Download A Concise Introduction to Multiagent Systems and Distributed Artificial Intelligence (Synthesis Lectures on Artificial Intelligence and Machine Learning) djvu

by Nikos Vlassis

Author: Nikos Vlassis
Subcategory: Computer Science
Language: English
Publisher: Morgan and Claypool Publishers; 1 edition (July 2, 2007)
Pages: 84 pages
Category: Technologies and Computers
Rating: 4.5
Other formats: docx mobi lrf txt

Multiagent systems is an expanding field that blends classical fields like game theory and decentralized control with modern fields like computer science and machine learning

Multiagent systems is an expanding field that blends classical fields like game theory and decentralized control with modern fields like computer science and machine learning. This monograph provides a concise introduction to the subject.

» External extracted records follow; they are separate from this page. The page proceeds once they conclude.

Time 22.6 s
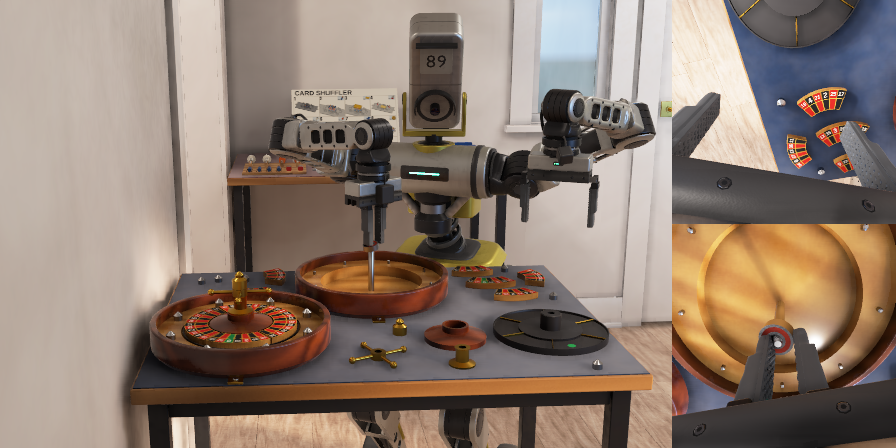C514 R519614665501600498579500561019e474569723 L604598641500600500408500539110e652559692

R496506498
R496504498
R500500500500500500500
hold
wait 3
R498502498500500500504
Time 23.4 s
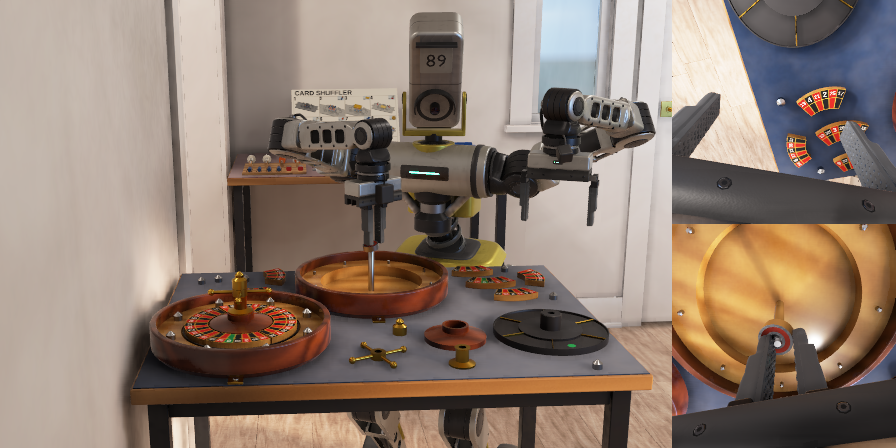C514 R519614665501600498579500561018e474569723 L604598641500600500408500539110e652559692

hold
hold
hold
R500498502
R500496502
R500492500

Synthesis lectures on artificial intelligence and machine learning, Artificial intelligence and machine learning. Artificial systems that think and behave intelligently are one of the most exciting and challenging goals of Artificial Intelligence. Action Programming is the art and science of devising high-level control strategies for autonomous systems which employ a mental model of their environment and which reason about their actions as a means to achieve their goals.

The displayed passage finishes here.